Бродка закрыл лицо руками. Та женщина в соборе… почему она не идет у него из головы? Если он будет продолжать думать о ней, то и в самом деле может сойти с ума. Она тебе незнакома, черт побери, стучало у него в висках. Пойми же ты это, наконец! А где Жюльетт? Он не знал даже, сколько проспал. Следы от уколов с синяками на обеих руках свидетельствовали о том, что спать ему помогали. При малейшей попытке поднять руки он тут же бессильно опускал их. Казалось, вместо крови у него в жилах тек свинец.
Бродка зевнул, но больше не пытался делать этого, поскольку челюсть болела нестерпимо. Приложив максимум усилий, он с трудом соскользнул с кровати. Семь шагов до окна дались ему так тяжело, как будто он совершил пеший марш по горам.
Бросив взгляд в окно, Бродка увидел внутренний двор и одноэтажное здание напротив. Заполненные грязным бельем алюминиевые контейнеры, выстроившиеся в ряд, ждали, пока их вывезут. Ничего приятного.
Белый шкаф, стоявший у кровати, был заперт. Где же его одежда, деньги, портмоне? Услышав чьи-то шаги в коридоре, он с максимально возможной скоростью нырнул обратно в постель.
В дверях показалась монахиня в белом чепце. Увидев, что Бродка не спит, она приветливо улыбнулась и поинтересовалась его самочувствием.
Только теперь Бродка заметил, что ему трудно говорить. Вместо ответа на вопрос Александр, со своей стороны, осведомился, сколько он проспал.
Шесть дней, показала ему на пальцах сестра, как будто он был глухим.
Бродка испугался. Шесть дней глубокого сна? Этого он не ожидал. Шесть дней — это очень долго, за это время многое может произойти. Он поспешно спросил, где его одежда и когда его наконец отпустят. Приветливое выражение вмиг исчезло с лица монахини; она поглядела на него почти со злостью, и ее показное добродушие сменилось строгостью. Он не в доме отдыха, язвительно заметила женщина, а в медицинском учреждении закрытого типа. Что касается длительности его пребывания здесь, то все решает врач, а не пациент. И, поджав губы, добавила, что одежда и ценные вещи Бродки в надежном месте.
Александр едва не накричал на монахиню, заявив, что он не сумасшедший, а жертва случайных обстоятельств. Но как объяснить ситуацию этой женщине? Сказать, что у него были галлюцинации? Не затянет ли его подобное утверждение еще глубже в болото?
Бродка предпочел промолчать, сжался в буквальном смысле этого слова, решив не возражать. На ум пришла мысль о побеге.
Монахиня молча вышла из комнаты, оставив Бродку пребывать в полнейшей растерянности. Он чувствовал себя настолько слабым и запутавшимся, что не мог собраться с мыслями. Из головы не уходил вопрос: «Сколько будет продолжаться мое падение? Бродка — в сумасшедшем доме! Это же бред какой-то!» От отчаяния он засмеялся, но звук собственного голоса испугал его.
В тот же миг в комнату снова вошла сестра. Напустив на себя суровый вид, она протянула Бродке стакан воды и две розовые капсулы. Бродка взял капсулы в ладонь и под ее строгим взглядом сделал вид, что проглотил их, а сам незаметно опустил их в рукав своего халата. Это был скорее рефлекс, чем здравое решение.

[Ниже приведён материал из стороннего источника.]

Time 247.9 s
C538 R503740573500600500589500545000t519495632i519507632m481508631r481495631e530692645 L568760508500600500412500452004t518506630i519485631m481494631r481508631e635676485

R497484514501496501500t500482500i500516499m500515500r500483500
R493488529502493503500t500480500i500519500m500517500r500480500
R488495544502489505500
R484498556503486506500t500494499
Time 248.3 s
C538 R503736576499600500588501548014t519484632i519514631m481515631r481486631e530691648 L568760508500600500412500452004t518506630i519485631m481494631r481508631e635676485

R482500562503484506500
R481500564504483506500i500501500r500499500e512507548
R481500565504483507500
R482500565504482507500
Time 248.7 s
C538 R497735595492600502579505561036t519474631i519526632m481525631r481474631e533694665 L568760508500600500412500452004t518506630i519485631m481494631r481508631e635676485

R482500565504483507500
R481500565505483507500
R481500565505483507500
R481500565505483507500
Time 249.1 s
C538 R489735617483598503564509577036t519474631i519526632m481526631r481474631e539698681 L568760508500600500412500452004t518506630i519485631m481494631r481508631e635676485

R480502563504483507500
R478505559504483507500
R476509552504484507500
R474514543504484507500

Капсулы, как объяснила монахиня в неожиданном приступе дружелюбия, прогонят его «дурные мысли». Когда она закрыла за собой дверь, Бродка услышал звук повернувшегося в замке ключа. Только теперь он заметил в двери шпиона — отвратительную маленькую линзу.
Бродка остался один. «Боже милостивый, — подумал он, — я проспал шесть дней!» Ему не хватало его часов. Казалось, что он утратил всякое чувство реальности. Какое-то время он дремал, прислушиваясь к каждому звуку, доносившемуся снаружи, и спрашивал себя, как быть дальше.

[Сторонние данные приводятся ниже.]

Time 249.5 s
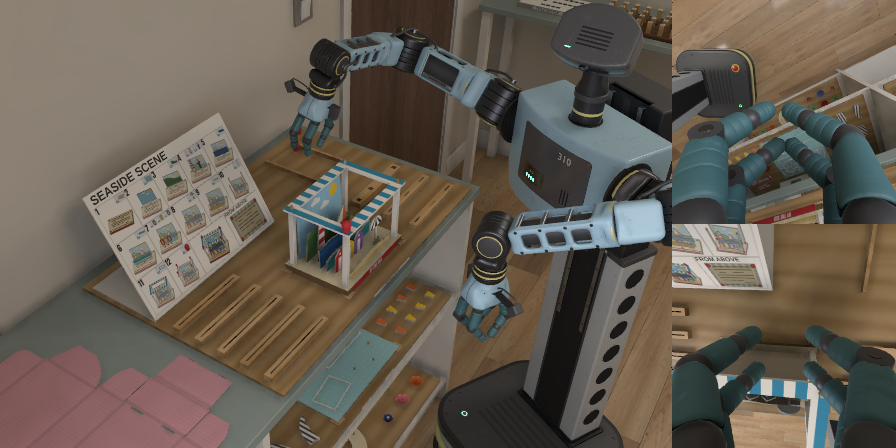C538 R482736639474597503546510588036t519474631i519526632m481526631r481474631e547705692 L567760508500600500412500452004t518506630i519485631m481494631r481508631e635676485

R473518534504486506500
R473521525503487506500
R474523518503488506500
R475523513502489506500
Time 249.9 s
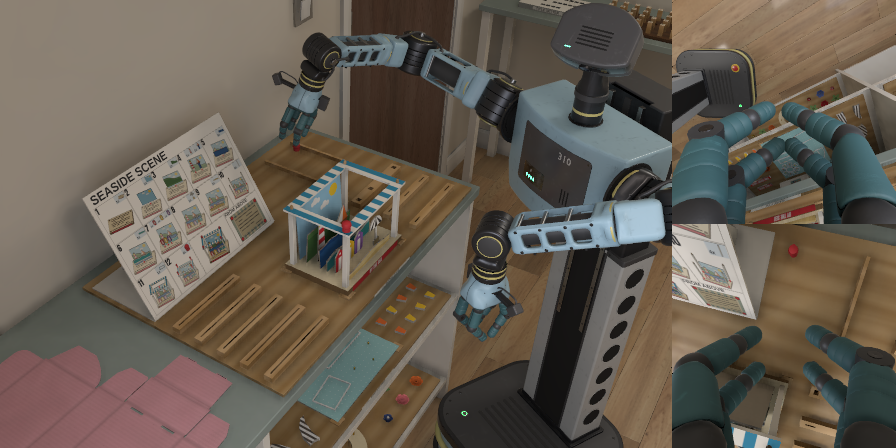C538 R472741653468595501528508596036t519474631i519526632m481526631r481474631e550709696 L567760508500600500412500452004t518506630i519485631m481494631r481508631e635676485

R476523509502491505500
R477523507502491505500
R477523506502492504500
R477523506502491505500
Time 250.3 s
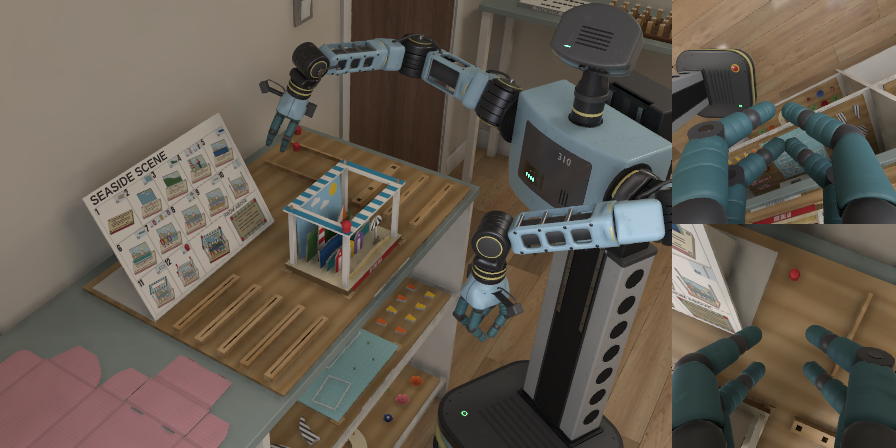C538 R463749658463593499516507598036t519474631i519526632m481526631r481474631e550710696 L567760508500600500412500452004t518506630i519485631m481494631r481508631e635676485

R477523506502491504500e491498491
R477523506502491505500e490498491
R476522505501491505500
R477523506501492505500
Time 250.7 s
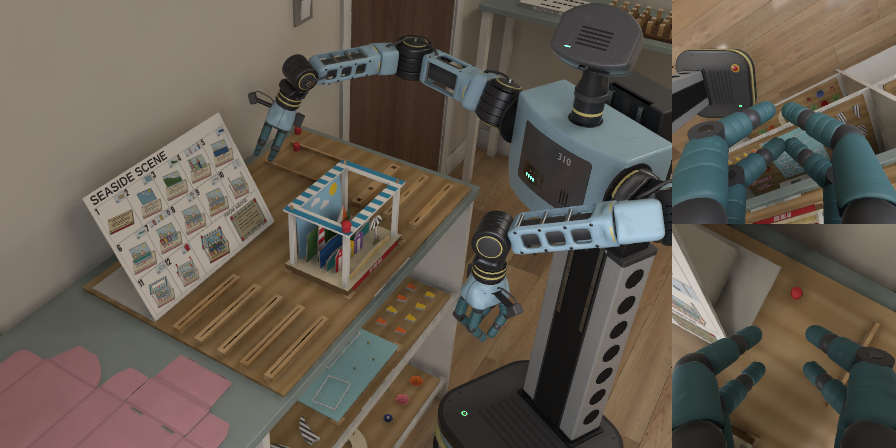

После нескольких часов, которые прошли в размышлениях, Бродка снова услышал, как в замке его комнаты повернулся ключ, а затем появилась медсестра в чепце. Взгляд ее был строгим, осанка — деловой. Она заглянула в горшок, стоявший под кроватью, подняла крышку. Бродка его даже не заметил, не говоря уже о том, чтобы им воспользоваться. Ему было противно.